- Born: 8 March 1933 Lagos
- Died: 21 January 2023 (aged 89) Lagos
- Citizenship: Nigeria

Academic background
- Education: University of Ibadan; Colleges of Durham Univeristy; University of Wisconsin–Madison;

Academic work
- Discipline: Agricultural engineering.
- Institutions: University of Ibadan

= Folagbade Aboaba =

Nigerian academic (1933–2023)

Folagbade Olajide Aboaba (8 March 1933 – 21 January 2023) was a Nigerian emeritus professor of agricultural engineering. He was the founding Pro-Chancellor and Chairman of the Governing Council of Redeemer's University, and an Assistant General Overseer of the Redeemed Christian Church of God (RCCG).

== Early life and education ==
Aboaba was born on 8 March 1933 in Lagos, Nigeria, to Mr and Mrs J. B. Aboaba. He attended C.M.S. Grammar School, Lagos between 1944 to 1949. He obtained his first degree in agricultural engineering from the University College, Ibadan in 1959. He obtained his master's degree in Agricultural Engineering from King's College, University of Durham in 1962. In 1971, he bagged his PhD in Agricultural Engineering from the University of Wisconsin–Madison in the United States.

== Academic career ==
Aboaba started his lecturing career in 1964 as a part-time lecturer in Agricultural Engineering at Obafemi Awolowo University, Ile-Ife. In 1965 he joined the University of Ibadan, where he remained until he retired in 1992. In 1975, he became the first dean of Dean of the Faculty of Technology at the University of Ibadan, in 1976 he became a professor of Agricultural Engineering and eventually became an emeritus professor.

== Membership and fellowship ==
Aboaba was one of the founding members of the Nigerian Institution of Agricultural Engineers (NIAE), a member of the American Society of Agricultural and Biological Engineers (ASABE) and a fellow of the Institution of Agricultural Engineers in the United Kingdom.

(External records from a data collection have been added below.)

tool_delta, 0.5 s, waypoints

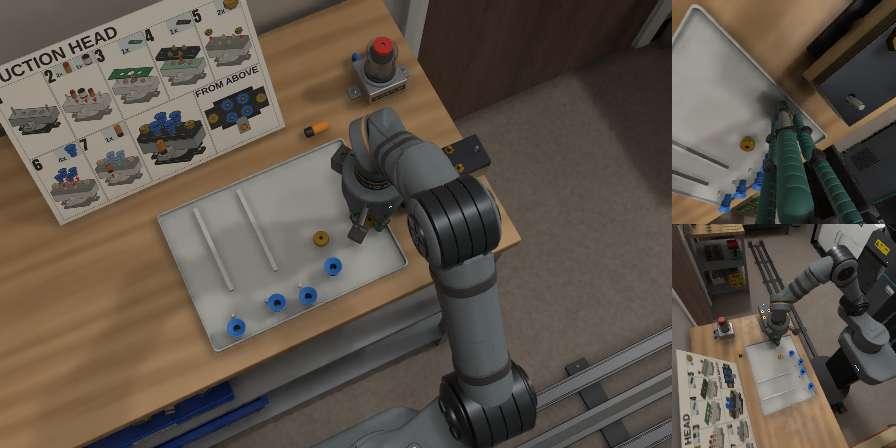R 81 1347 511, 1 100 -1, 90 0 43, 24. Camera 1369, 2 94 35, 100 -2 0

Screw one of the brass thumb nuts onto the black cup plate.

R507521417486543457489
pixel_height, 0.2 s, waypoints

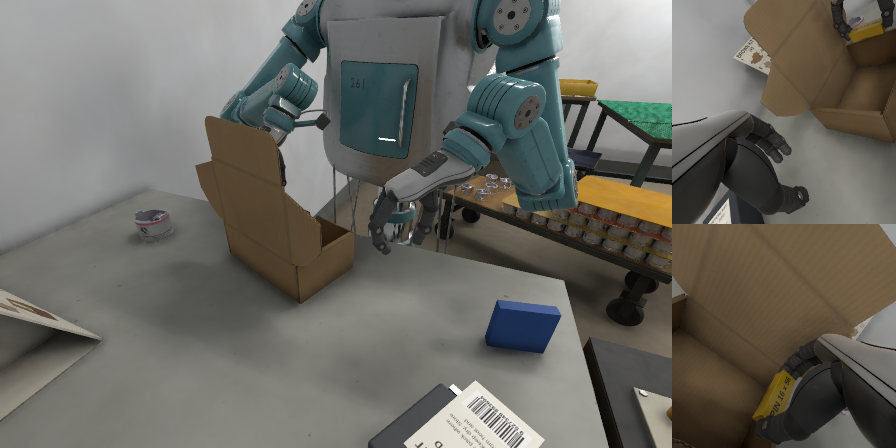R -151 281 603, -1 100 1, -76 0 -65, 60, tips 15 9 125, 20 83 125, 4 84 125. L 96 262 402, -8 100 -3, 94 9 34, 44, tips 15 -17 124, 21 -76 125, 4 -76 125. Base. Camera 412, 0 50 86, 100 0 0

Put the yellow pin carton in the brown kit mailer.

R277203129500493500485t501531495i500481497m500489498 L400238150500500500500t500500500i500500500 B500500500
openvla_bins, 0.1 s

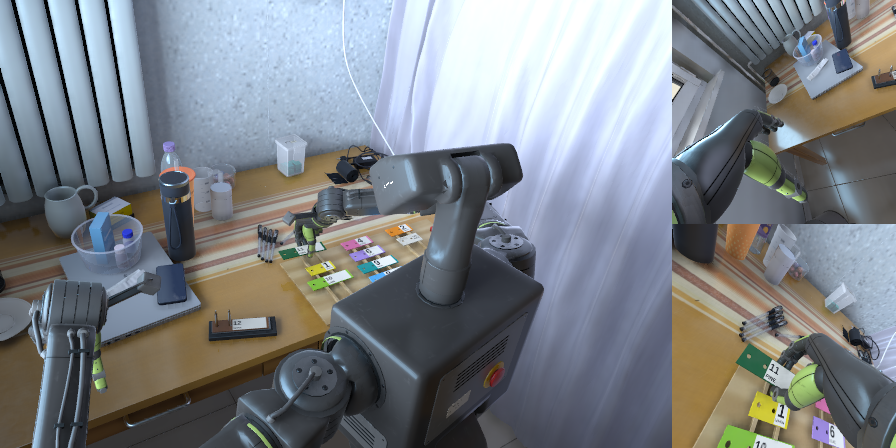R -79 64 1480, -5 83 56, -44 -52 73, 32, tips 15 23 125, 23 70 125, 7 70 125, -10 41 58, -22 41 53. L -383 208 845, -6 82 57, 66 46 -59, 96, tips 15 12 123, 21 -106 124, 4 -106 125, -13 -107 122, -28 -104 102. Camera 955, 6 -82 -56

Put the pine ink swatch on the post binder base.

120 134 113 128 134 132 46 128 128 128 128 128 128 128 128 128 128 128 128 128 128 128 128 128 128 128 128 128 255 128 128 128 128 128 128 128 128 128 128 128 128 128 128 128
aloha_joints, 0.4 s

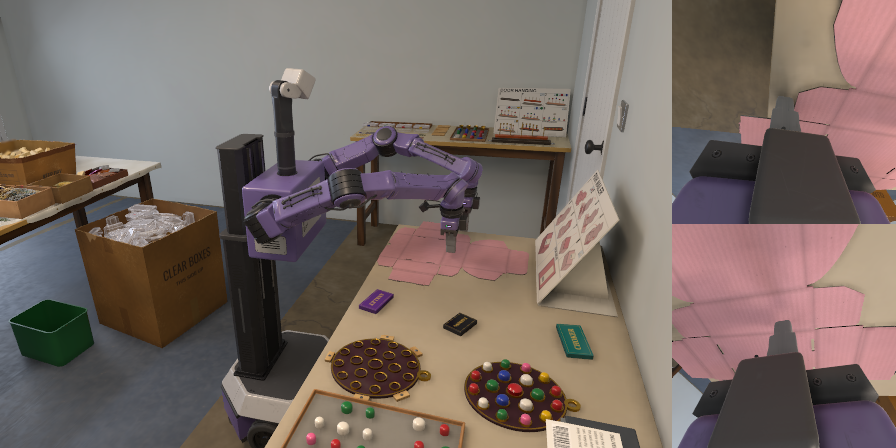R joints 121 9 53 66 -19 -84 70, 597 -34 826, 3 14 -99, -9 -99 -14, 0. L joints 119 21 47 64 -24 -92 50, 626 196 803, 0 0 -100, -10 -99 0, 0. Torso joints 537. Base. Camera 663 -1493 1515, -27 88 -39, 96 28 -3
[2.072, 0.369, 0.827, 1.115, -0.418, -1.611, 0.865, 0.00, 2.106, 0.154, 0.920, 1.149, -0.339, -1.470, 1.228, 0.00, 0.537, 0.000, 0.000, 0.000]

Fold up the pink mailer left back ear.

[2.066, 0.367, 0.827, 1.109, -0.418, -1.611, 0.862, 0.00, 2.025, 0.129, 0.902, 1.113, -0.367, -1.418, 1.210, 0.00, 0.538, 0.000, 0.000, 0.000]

== Redeemer's university ==
Aboaba served as the first Pro-Chancellor and Chairman of the Governing Council of Redeemer's University from 2005 to 2013.

== Religious life and death ==
Aboaba was an Assistant General Overseers and a member Board of Trustees Redeemed Christian Church of God.

Aboaba died on 21 January 2023, at the age of 89 in Lagos, some weeks before his 90th birthday, after a brief illness.